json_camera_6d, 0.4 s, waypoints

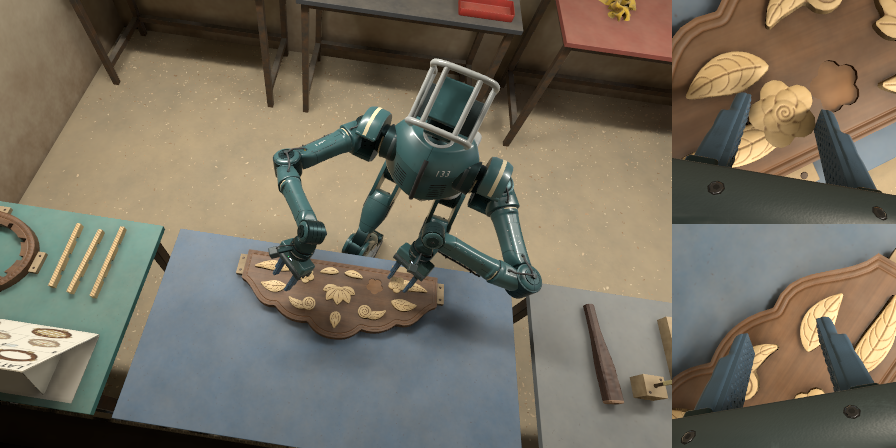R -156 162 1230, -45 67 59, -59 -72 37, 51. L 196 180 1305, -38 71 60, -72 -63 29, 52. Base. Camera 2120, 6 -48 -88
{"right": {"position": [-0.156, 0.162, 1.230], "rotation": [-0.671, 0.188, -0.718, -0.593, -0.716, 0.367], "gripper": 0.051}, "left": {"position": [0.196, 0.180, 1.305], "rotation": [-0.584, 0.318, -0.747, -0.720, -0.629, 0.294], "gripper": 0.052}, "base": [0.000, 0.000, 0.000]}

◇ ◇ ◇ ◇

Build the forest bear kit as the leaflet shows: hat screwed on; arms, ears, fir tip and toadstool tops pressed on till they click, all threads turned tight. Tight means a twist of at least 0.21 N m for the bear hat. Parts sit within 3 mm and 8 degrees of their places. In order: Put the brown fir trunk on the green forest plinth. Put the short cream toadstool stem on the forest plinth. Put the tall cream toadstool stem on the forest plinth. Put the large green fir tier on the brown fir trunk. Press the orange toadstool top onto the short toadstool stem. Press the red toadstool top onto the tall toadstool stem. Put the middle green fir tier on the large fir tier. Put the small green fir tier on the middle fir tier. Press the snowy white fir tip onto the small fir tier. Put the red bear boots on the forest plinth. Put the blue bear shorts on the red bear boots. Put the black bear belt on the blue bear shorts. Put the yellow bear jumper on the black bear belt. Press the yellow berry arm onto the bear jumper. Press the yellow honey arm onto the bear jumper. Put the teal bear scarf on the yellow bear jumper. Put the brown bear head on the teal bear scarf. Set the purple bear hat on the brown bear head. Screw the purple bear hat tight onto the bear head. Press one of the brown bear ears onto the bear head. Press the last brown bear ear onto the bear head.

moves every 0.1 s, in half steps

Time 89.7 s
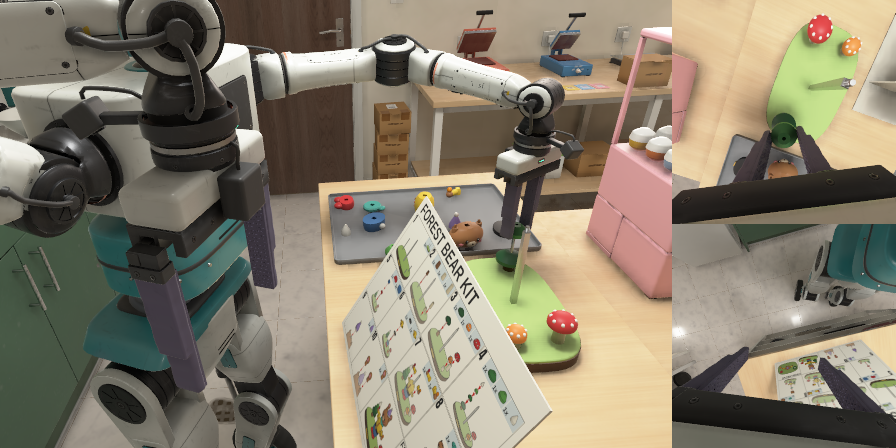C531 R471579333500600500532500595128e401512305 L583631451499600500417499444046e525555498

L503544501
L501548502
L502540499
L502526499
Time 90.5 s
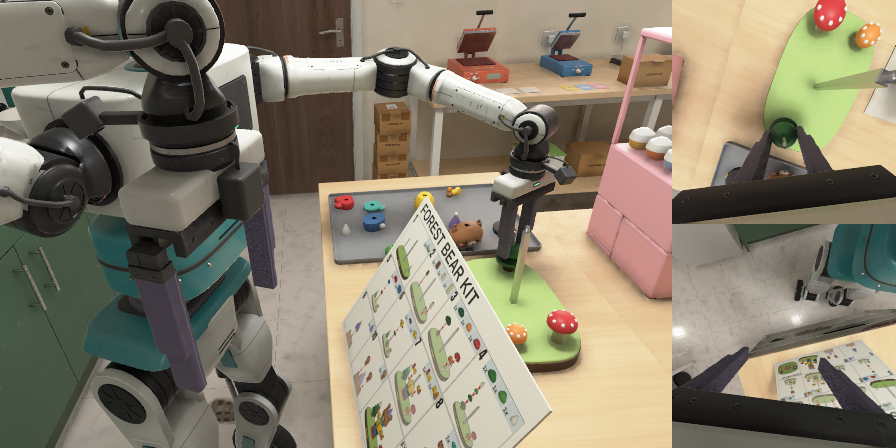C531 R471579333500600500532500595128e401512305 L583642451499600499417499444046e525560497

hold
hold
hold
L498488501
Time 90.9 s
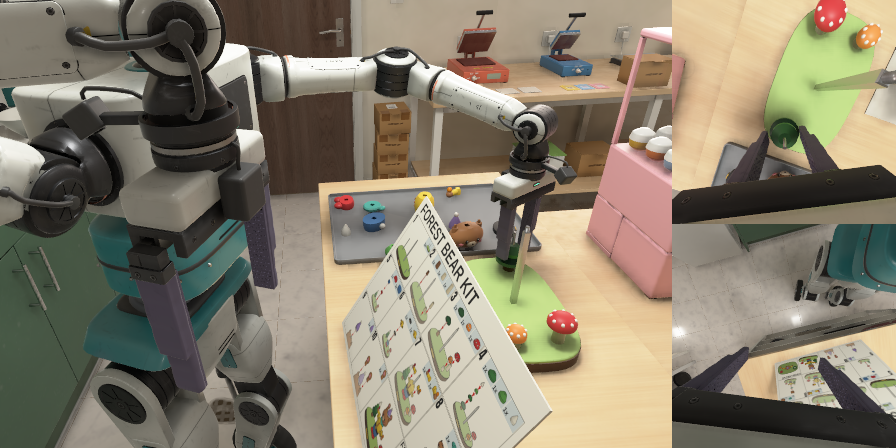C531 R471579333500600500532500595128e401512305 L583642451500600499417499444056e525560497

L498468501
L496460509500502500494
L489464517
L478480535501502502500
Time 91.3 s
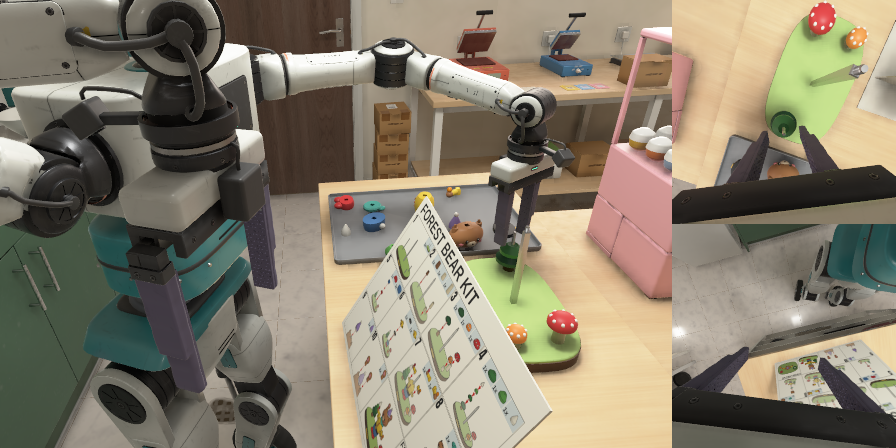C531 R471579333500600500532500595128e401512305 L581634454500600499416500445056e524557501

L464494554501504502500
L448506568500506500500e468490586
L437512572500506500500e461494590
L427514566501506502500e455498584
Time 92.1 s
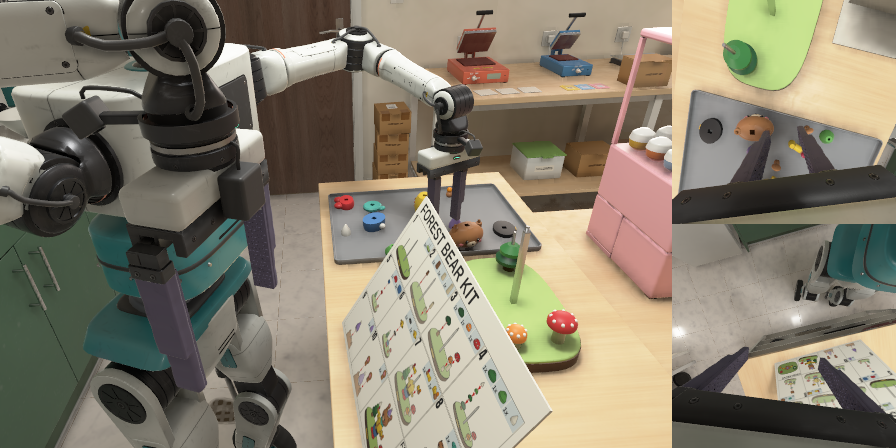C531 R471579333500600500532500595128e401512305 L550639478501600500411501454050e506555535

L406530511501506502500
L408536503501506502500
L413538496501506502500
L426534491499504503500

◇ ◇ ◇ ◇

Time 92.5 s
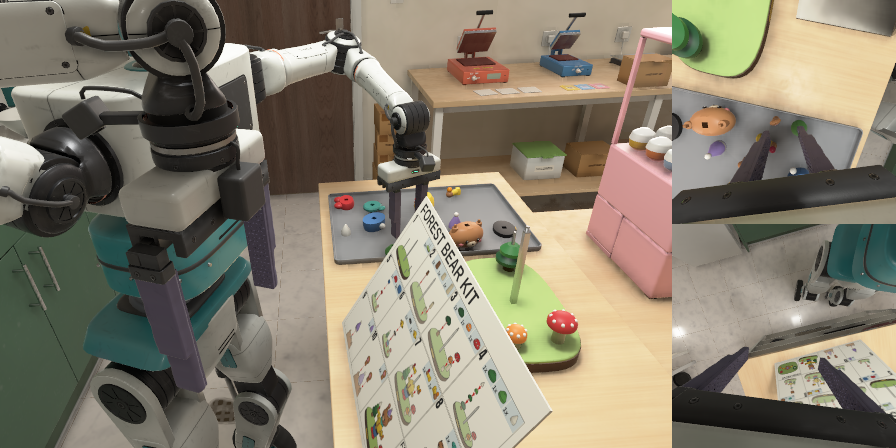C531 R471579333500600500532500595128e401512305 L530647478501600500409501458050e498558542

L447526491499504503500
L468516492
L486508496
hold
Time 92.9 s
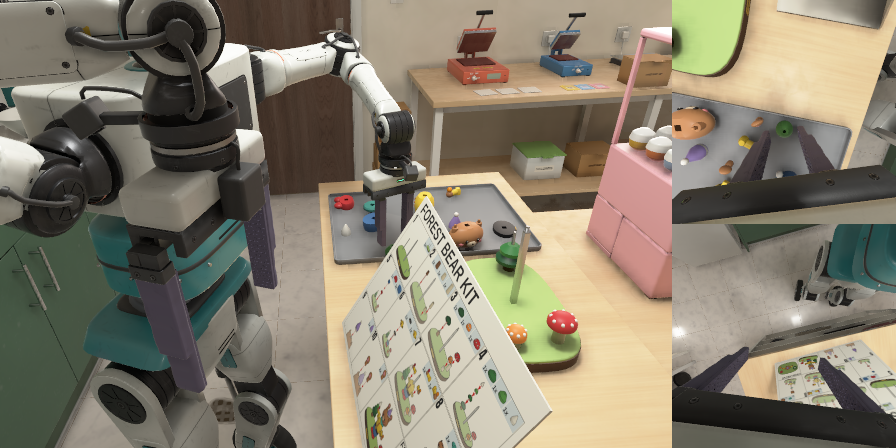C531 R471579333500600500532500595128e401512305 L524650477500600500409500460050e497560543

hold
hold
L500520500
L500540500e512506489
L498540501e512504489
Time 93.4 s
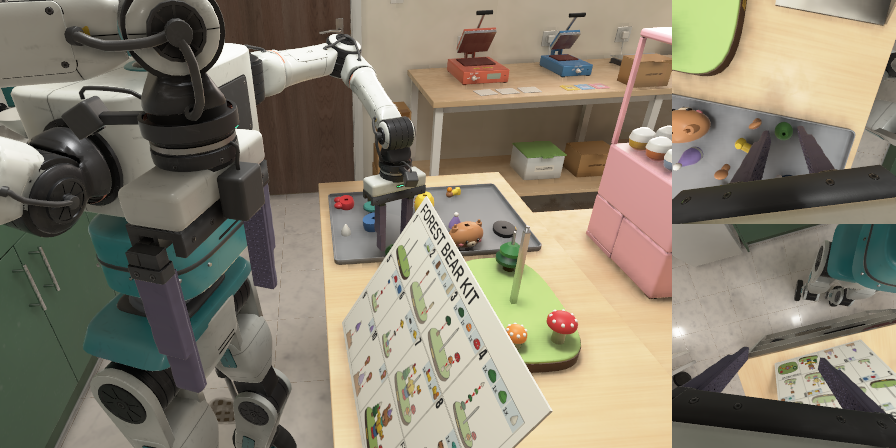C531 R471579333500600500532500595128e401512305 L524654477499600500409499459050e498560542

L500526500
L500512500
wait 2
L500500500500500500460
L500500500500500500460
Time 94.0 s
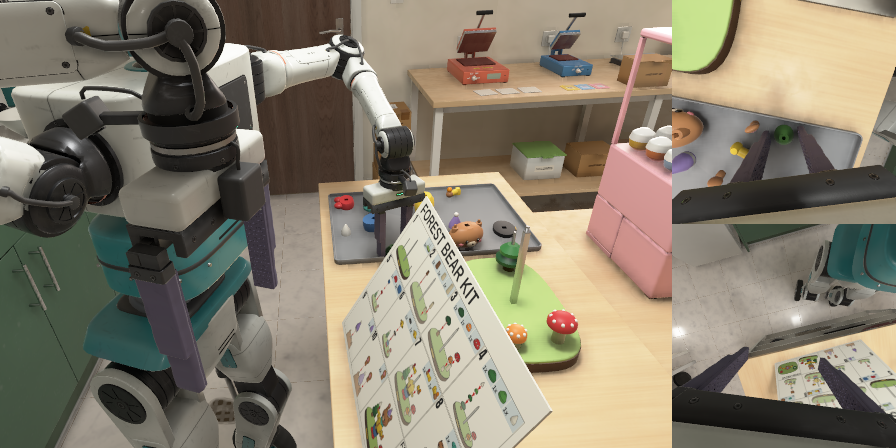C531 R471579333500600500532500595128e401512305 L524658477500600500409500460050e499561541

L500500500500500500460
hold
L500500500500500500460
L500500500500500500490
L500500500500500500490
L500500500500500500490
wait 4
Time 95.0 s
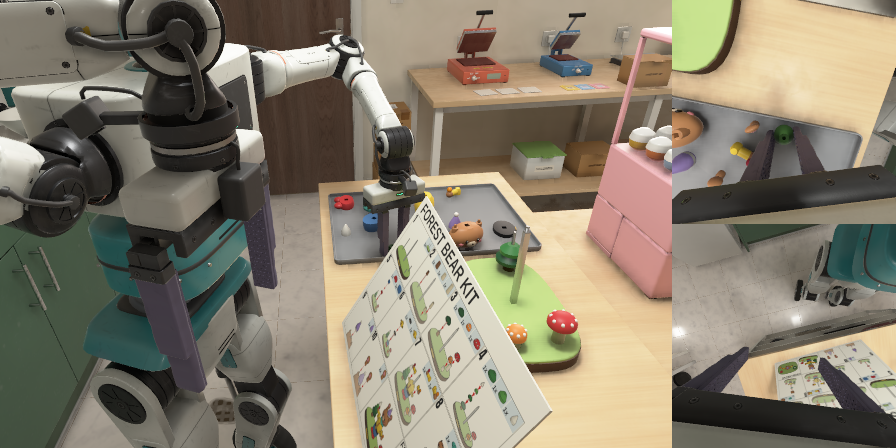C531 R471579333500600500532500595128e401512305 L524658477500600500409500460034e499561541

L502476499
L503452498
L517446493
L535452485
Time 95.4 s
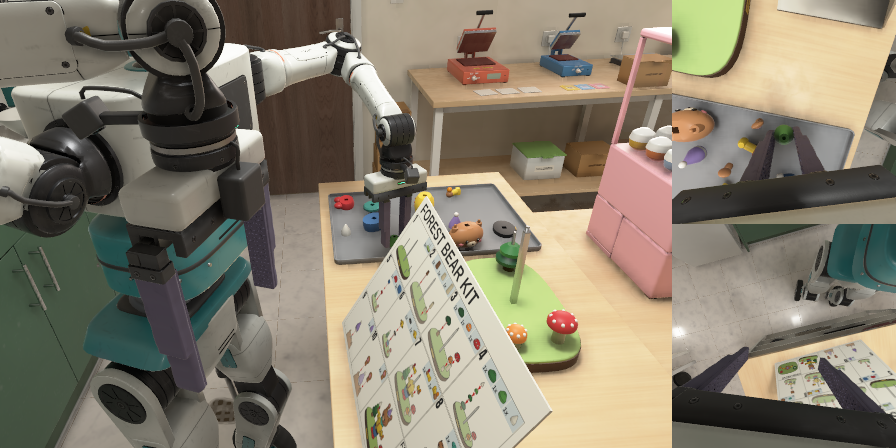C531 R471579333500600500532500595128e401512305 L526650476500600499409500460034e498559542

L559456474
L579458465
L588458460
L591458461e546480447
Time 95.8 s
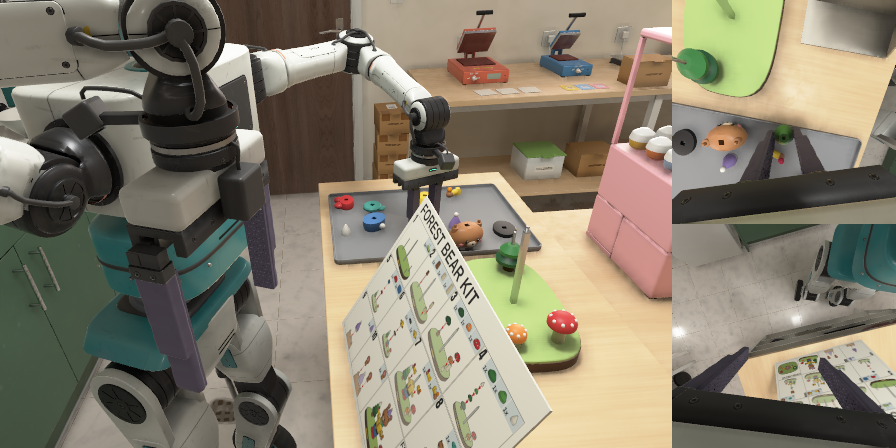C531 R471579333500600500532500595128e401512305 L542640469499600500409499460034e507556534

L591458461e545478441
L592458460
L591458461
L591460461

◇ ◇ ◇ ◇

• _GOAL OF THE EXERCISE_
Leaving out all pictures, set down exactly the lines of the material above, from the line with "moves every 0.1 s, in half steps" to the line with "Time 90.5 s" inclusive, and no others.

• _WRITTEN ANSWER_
moves every 0.1 s, in half steps

Time 89.7 s
C531 R471579333500600500532500595128e401512305 L583631451499600500417499444046e525555498

L503544501
L501548502
L502540499
L502526499
Time 90.5 s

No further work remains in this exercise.